How to overcome the identity column "jump 1000" issue

  • Use the SQL start up proc to adjust the identity value back to a lesser-gap value.  You can do a MAX($IDENTITY) to get the highest current value, add 1 (or whatever other value you want), and then RESEED the identity to that value.  That would eliminate whatever part of the gap you didn't want.

    SQL DBA,SQL Server MVP(07, 08, 09) "It's a dog-eat-dog world, and I'm wearing Milk-Bone underwear." "Norm", on "Cheers". Also from "Cheers", from "Carla": "You need to know 3 things about Tortelli men: Tortelli men draw women like flies; Tortelli men treat women like flies; Tortelli men's brains are in their flies".

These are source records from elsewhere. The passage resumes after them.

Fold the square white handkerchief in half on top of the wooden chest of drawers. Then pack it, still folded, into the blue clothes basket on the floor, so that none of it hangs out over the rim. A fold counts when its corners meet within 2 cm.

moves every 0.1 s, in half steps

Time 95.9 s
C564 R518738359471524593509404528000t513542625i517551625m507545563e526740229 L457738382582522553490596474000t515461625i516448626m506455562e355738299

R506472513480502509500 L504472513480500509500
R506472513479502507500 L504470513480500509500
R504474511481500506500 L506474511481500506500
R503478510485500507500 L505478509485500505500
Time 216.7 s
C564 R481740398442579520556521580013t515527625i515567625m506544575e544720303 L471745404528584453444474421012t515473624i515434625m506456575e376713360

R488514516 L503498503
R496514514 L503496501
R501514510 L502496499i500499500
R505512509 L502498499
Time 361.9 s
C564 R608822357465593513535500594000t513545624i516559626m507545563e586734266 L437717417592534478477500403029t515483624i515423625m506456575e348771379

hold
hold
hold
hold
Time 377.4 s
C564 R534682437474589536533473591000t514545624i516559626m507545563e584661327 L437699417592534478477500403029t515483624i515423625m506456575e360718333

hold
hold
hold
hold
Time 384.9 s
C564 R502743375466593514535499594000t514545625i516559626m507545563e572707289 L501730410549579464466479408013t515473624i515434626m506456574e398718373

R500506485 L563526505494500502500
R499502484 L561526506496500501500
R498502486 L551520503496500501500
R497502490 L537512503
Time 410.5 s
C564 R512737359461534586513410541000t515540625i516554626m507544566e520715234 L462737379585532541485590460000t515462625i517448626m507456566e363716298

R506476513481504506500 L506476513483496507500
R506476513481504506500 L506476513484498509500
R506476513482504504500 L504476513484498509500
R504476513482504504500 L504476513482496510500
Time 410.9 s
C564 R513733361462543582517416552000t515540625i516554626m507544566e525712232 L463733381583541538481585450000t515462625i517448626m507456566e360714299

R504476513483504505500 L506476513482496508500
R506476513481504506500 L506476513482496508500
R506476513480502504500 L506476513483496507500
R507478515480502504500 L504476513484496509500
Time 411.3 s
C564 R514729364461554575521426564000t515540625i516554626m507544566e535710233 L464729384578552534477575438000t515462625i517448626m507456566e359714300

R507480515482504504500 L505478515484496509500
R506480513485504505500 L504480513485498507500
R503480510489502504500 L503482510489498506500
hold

  • Grant Fritchey - Tuesday, March 7, 2017 2:15 AM

    Jeff Moden - Monday, March 6, 2017 9:12 PM

    spaghettidba - Thursday, January 15, 2015 4:40 AM

    It's a known issue. The TF resolves it, but IMHO a gap or jump in identity column should not be a big deal. Is this really an issue for you? If you are exposing your identity value to the end users, you're looking for trouble. Identity is a surrogate key, and as a surrogate it should never be shown to end users in any way. Use business (natural) keys for this.

    I have to challenge that advice, ol' friend.  What "natural" key would you use for a Customer, Employee table, or Invoice table, just to name a few?

    And, yeah, I know it's an old post but it was just necro'd and this is the first time I've seen it.

    You're still going to want some kind of constraint on the table on top of an identity column (presumably as the pk) to ensure business level uniqueness. This is regardless of if you expose an identity to users or not. Even if you do expose those numbers to the users, does it matter if there are gaps?

    Yep.  I get that.  Tell me what that constraint should be for a table with a million customers.

    --Jeff Moden


    RBAR is pronounced "ree-bar" and is a "Modenism" for Row-By-Agonizing-Row.
    First step towards the paradigm shift of writing Set Based code:
    ________Stop thinking about what you want to do to a ROW... think, instead, of what you want to do to a COLUMN.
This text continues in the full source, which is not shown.